Experts agree, the multifamily market will continue to remain suitably tight to allow landlords to continue to raise rents. Currently, for regions on the western half of Los Angeles County, vacancy is in the low-3% range, allowing operators sufficient leverage to lift rents more significantly than the pace of inflation.

Current Los Angeles market trends data indicates an increase of +16.2% to $169,156 per unit compared to last year’s prices in the City’s more desirable areas – for the properties that are available. The number of multifamily properties for sale in Silicon Beach neighborhoods like Culver City, Mar Vista, Marina Del Rey, Venice, Santa Monica and Westwood is way down, forcing prices up, yet again.

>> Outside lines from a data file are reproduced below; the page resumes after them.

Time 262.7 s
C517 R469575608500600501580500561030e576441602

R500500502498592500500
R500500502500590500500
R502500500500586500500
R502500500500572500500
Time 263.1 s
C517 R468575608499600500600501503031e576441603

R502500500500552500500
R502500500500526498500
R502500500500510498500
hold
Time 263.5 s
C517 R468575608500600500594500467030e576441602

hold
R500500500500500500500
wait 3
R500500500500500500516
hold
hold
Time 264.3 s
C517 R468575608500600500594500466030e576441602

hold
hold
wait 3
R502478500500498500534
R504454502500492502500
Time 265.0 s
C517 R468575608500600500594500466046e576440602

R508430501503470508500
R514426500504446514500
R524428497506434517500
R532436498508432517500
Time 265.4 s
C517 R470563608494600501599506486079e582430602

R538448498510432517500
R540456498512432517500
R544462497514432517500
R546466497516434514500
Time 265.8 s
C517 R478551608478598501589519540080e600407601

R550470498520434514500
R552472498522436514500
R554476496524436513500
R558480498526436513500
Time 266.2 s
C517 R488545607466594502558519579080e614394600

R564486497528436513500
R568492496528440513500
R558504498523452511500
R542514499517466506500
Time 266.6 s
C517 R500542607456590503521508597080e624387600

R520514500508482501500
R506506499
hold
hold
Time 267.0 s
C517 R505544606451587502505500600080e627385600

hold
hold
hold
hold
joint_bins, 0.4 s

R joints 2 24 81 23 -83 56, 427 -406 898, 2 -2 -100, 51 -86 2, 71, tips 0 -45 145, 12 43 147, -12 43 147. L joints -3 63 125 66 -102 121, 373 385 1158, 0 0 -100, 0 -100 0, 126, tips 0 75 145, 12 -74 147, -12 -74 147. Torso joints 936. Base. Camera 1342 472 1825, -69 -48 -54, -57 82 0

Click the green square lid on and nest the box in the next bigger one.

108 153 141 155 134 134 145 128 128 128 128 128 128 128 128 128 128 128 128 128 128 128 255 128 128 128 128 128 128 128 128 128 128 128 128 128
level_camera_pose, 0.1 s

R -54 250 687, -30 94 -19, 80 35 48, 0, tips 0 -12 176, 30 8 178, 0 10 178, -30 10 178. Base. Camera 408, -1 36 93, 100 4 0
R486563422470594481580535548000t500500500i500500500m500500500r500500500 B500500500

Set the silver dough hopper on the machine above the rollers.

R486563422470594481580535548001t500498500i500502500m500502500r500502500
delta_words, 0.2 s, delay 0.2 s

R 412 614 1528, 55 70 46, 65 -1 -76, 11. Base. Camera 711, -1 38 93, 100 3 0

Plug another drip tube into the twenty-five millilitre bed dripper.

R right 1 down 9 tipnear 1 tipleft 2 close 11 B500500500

Of the 12,500 units currently beyond the groundbreaking stage, nearly 12,000 are in the western part of the county, observes Marcus and Millichap’s most recent Apartment Market Research Report.

“Some of these units will hit the market in 2014, putting additional downward pressure on effective rents,” according Luis Mejia, CoStar’s director of U.S. research, multifamily.

At the current pace of demand growth, pundits believe vacancy will rise to close to 4% next year as new supply competes with existing units.

National housing vacancy rates in the fourth quarter 2013 were 8.2% for rental housing and 2.1% for homeowner housing, according to the Department of Commerce’s Census Bureau. The rental vacancy rate of 8.2% was 0.5 percentage points lower than the rate in the fourth quarter 2012.

For more information please contact Jodi Summers and the SoCal Investment Real Estate Group @ Sotheby’s International Realty – jodi@jodisummers.com or 310.392.1211, and let us move forward together.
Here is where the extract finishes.